ID.nl logo
Zo sluit je je NAS optimaal aan
© Reshift Digital
Huis

Zo sluit je je NAS optimaal aan

Het aansluiten van een NAS of netwerkschijf op je thuisnetwerk is niet zo moeilijk: sluit een netwerkkabel aan en je NAS is verbonden. Toch zijn er wel wat zaken waar je op kunt letten.

De voordelen van een NAS zijn natuurlijk legio. Met één apparaat kun je bestanden delen met iedereen op je thuisnetwerk en heb je een altijd bereikbare plek om automatische back-ups naartoe te maken. Maar waar zet je hem neer en waar moet je op letten om hem optimaal te kunnen gebruiken? Het uitgangspunt bij het aansluiten van je NAS is dat je het apparaat via een gigabitverbinding bedraad op je netwerk aansluit. Lees ook: Wat kun je precies met een NAS?

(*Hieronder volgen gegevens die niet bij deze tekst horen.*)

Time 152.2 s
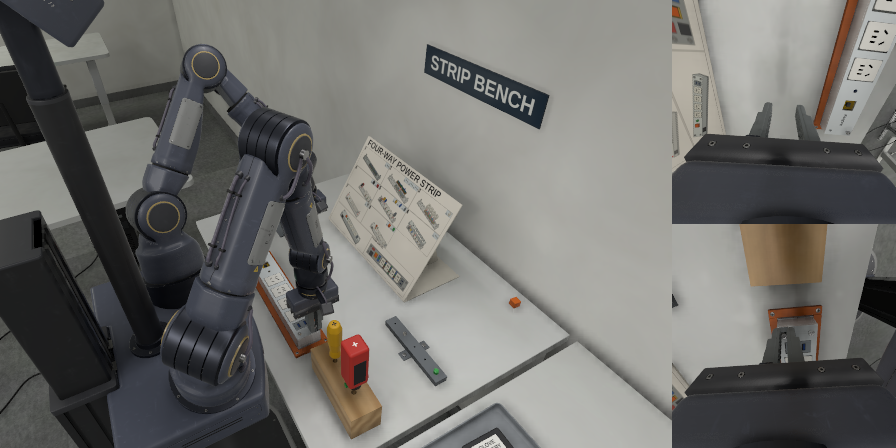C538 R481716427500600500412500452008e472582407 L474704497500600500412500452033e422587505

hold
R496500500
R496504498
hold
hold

Sluit je NAS in ieder geval nooit aan via een powerline-setje of moka-adapter. Wellicht kom je daartoe in de verleiding omdat je de wat luidruchtige NAS op bijvoorbeeld je zolder kwijt wilt. Powerline-setjes bieden ondanks de belofte van een gigabitsnelheid nooit genoeg bandbreedte voor een NAS, zelfs niet in de meest optimale omstandigheden. Uiteraard heb je met apparaten die via een powerline-adapter zijn aangesloten wel toegang tot de data op je NAS.

©PXimport

Powerline-adapters zijn handige producten, maar ongeschikt om je NAS op aan te sluiten.

Zo centraal mogelijk

Omdat de NAS een centrale rol vervult in je thuisnetwerk voor meerdere gebruikers is het uitgangspunt bij plaatsing een punt dat voor alle netwerkapparatuur zo optimaal mogelijk zonder bottlenecks bereikbaar is. Het beste kun je hiervoor de centrale locatie in je netwerk oftewel de hoofdswitch gebruiken. Bij een kleiner thuisnetwerk is dat doorgaans de ingebouwde switch in je router, maar bij een wat uitgebreider netwerk gebruik je waarschijnlijk een losse switch. Naast dat de centrale switch voor je hele netwerk optimaal bereikbaar is, is een ander voordeel dat dit centrale punt zich doorgaans in je meterkast bevindt. Wat ons betreft een prima plek voor je NAS, want in je meterkast heb je geen last van het geluid dat een NAS produceert. Let er wel op dat je NAS niet te warm wordt, maar dat zal bij een doorsnee dualbay-exemplaar zelden een probleem zijn. Kijk hier wel goed naar als je een NAS met vier of meer schijfeenheden hebt.

NAS in de woonkamer

Heb je een uiteinde van je netwerk waar relatief lichte netwerkverbruikers op zitten, dan is het geen probleem om daar je NAS neer te zetten. Eén van die plekken is wellicht het meubel waarin al je AV-apparatuur staat. Gebruik je de NAS voornamelijk voor het streamen van films naar je mediaspeler of televisie, dan is dat best een prima plekje. Het dataverkeer van je NAS naar je mediaspeler of televisie blijf dan binnen dezelfde switch en zo ben je verzekerd van de snelste verbinding. Daarbij moeten we wel eerlijk toegeven dat dit bij een goed opgezet gigabitnetwerk eigenlijk niet heel veel uitmaakt. Zelfs het streamen van een blu-ray-rip vereist slechts zo'n 50 Mbit/s, een fractie van de 1 Gbit/s die je over een thuisnetwerk haalt. Een mogelijk nadeel van het plaatsen van je NAS in de buurt van je televisie is dat je de NAS mogelijk hoort pruttelen en brommen. Een NAS bevat immers mechanische schijven en is voorzien van een ventilator voor de koeling.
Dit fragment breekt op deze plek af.